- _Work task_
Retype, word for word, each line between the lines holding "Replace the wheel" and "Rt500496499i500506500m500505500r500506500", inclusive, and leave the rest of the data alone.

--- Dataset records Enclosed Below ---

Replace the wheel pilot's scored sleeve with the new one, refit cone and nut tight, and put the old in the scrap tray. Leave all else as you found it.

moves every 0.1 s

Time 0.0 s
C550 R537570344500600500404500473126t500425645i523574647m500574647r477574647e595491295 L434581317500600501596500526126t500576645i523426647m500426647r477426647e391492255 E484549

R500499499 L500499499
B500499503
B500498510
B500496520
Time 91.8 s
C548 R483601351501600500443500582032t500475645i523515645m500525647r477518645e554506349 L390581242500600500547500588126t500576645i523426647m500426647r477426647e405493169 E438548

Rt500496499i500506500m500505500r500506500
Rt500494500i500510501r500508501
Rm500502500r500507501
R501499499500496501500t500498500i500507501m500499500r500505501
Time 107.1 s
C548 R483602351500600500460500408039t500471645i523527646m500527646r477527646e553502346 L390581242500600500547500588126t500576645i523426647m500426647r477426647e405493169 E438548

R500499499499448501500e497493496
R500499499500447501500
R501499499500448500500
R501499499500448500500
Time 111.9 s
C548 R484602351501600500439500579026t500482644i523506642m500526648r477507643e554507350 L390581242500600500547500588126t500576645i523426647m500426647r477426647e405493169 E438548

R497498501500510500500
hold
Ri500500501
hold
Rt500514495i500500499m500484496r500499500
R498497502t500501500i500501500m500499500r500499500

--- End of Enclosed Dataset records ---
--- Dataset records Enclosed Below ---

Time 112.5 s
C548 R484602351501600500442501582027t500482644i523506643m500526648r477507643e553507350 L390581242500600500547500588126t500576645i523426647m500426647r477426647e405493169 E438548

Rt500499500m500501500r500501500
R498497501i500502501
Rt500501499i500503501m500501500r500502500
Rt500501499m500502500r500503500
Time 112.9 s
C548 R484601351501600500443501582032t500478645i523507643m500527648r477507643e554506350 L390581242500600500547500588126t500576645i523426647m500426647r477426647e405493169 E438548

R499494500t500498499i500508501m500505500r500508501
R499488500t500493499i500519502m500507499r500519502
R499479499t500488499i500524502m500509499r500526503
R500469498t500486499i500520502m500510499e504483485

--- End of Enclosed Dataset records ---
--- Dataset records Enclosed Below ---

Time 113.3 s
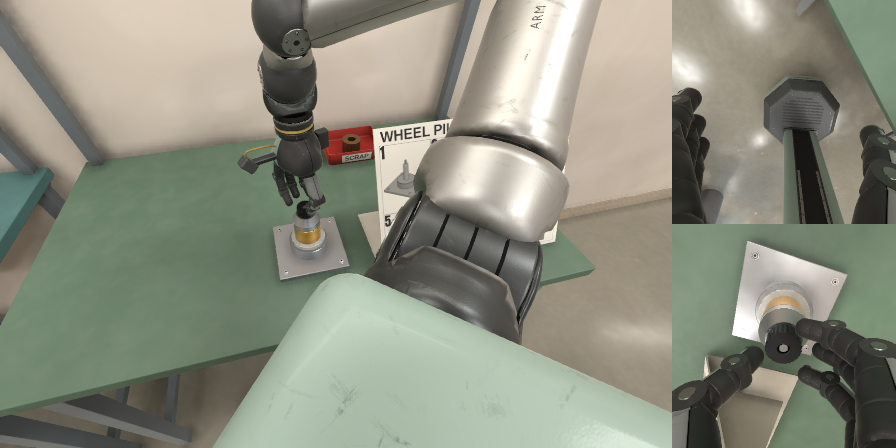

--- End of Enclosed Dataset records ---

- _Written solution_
Replace the wheel pilot's scored sleeve with the new one, refit cone and nut tight, and put the old in the scrap tray. Leave all else as you found it.

moves every 0.1 s

Time 0.0 s
C550 R537570344500600500404500473126t500425645i523574647m500574647r477574647e595491295 L434581317500600501596500526126t500576645i523426647m500426647r477426647e391492255 E484549

R500499499 L500499499
B500499503
B500498510
B500496520
Time 91.8 s
C548 R483601351501600500443500582032t500475645i523515645m500525647r477518645e554506349 L390581242500600500547500588126t500576645i523426647m500426647r477426647e405493169 E438548

Rt500496499i500506500m500505500r500506500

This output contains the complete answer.